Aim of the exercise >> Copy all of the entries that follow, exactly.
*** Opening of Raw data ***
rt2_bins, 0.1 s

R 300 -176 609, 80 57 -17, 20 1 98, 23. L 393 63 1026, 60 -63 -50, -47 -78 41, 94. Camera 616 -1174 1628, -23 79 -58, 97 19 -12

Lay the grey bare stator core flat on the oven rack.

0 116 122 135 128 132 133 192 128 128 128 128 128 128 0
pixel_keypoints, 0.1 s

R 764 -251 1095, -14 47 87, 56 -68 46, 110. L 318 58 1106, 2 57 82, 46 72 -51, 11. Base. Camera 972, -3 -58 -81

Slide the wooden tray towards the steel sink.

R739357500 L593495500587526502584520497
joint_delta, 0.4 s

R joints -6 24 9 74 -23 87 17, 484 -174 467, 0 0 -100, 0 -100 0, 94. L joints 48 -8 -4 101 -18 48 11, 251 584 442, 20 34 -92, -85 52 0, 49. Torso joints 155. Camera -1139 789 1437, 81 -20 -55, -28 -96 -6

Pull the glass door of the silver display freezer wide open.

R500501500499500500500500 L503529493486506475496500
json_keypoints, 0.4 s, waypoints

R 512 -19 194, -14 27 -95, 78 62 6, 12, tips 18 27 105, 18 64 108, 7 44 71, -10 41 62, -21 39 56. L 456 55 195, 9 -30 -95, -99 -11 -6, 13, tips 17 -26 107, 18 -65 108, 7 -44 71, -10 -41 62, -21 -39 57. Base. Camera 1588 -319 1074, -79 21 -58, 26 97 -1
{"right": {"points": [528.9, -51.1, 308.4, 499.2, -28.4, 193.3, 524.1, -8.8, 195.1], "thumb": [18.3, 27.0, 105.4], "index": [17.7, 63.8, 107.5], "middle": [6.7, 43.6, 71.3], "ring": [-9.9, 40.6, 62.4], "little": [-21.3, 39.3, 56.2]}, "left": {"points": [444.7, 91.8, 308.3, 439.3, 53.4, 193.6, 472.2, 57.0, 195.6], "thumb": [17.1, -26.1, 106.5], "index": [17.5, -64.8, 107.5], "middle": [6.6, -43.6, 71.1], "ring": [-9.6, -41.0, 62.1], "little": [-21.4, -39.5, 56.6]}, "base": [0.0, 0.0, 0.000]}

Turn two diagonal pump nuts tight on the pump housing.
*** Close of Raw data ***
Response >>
rt2_bins, 0.1 s

R 300 -176 609, 80 57 -17, 20 1 98, 23. L 393 63 1026, 60 -63 -50, -47 -78 41, 94. Camera 616 -1174 1628, -23 79 -58, 97 19 -12

Lay the grey bare stator core flat on the oven rack.

0 116 122 135 128 132 133 192 128 128 128 128 128 128 0
pixel_keypoints, 0.1 s

R 764 -251 1095, -14 47 87, 56 -68 46, 110. L 318 58 1106, 2 57 82, 46 72 -51, 11. Base. Camera 972, -3 -58 -81

Slide the wooden tray towards the steel sink.

R739357500 L593495500587526502584520497
joint_delta, 0.4 s

R joints -6 24 9 74 -23 87 17, 484 -174 467, 0 0 -100, 0 -100 0, 94. L joints 48 -8 -4 101 -18 48 11, 251 584 442, 20 34 -92, -85 52 0, 49. Torso joints 155. Camera -1139 789 1437, 81 -20 -55, -28 -96 -6

Pull the glass door of the silver display freezer wide open.

R500501500499500500500500 L503529493486506475496500
json_keypoints, 0.4 s, waypoints

R 512 -19 194, -14 27 -95, 78 62 6, 12, tips 18 27 105, 18 64 108, 7 44 71, -10 41 62, -21 39 56. L 456 55 195, 9 -30 -95, -99 -11 -6, 13, tips 17 -26 107, 18 -65 108, 7 -44 71, -10 -41 62, -21 -39 57. Base. Camera 1588 -319 1074, -79 21 -58, 26 97 -1
{"right": {"points": [528.9, -51.1, 308.4, 499.2, -28.4, 193.3, 524.1, -8.8, 195.1], "thumb": [18.3, 27.0, 105.4], "index": [17.7, 63.8, 107.5], "middle": [6.7, 43.6, 71.3], "ring": [-9.9, 40.6, 62.4], "little": [-21.3, 39.3, 56.2]}, "left": {"points": [444.7, 91.8, 308.3, 439.3, 53.4, 193.6, 472.2, 57.0, 195.6], "thumb": [17.1, -26.1, 106.5], "index": [17.5, -64.8, 107.5], "middle": [6.6, -43.6, 71.1], "ring": [-9.6, -41.0, 62.1], "little": [-21.4, -39.5, 56.6]}, "base": [0.0, 0.0, 0.000]}

Turn two diagonal pump nuts tight on the pump housing.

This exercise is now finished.